Ms Justice Egan held that, notwithstanding her initial training in mobile panic alarms, it was reasonable for the plaintiff to think that they were only intended for staff who handled cash. The court noted the failure to call the line manager to give evidence on this issue. Further, the court commented that it was unclear if the manager’s office would have been open to retrieve an alarm at the time, since the plaintiff began her shift before the manager.

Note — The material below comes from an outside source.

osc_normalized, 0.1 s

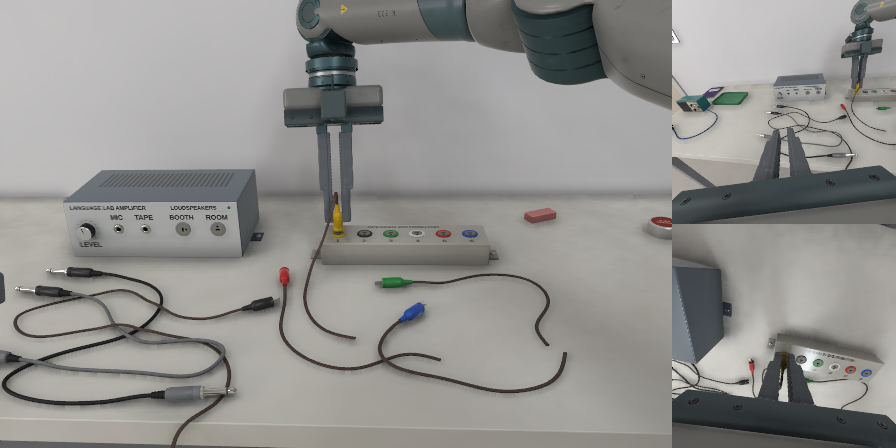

The court held that the defendant had identified the risk of robbery or security incidents Accordingly, it was necessary for the defendant to ensure that safety measures were complied with by staff. It was held that the defendant failed to implement its own system.
Further, the court held that the plaintiff’s pleaded case was for damages arising from the aggravation of her PTSD due to the failures of the defendant. Since she was not seeking damages for the totality of her injuries, the court held that the defendant could not rely on the unforeseeably violent nature of the incident to avoid liability. The court therefore distinguished cases such as Matthews v. Irish Society for Autism and the National Autistic Association [1997] IEHC 64 and Breslin v. Corcoran and the Motor Insurer Bureau of Ireland [2003] IESC 23.
Conclusion
The court considered the plaintiff’s previous diagnosis of PTSD and that she continued to suffer residual symptoms ten years after the event. She also required counselling, therapy and medication to deal with the aftermath of the attack. She eventually returned to working a four-day week.
The court held that the plaintiff’s terror would have been exacerbated by not having the panic alarm. The court awarded €10,000 for the first eighteen months of the nervous shock, €20,000 for the remaining period and €3,000 for special damages.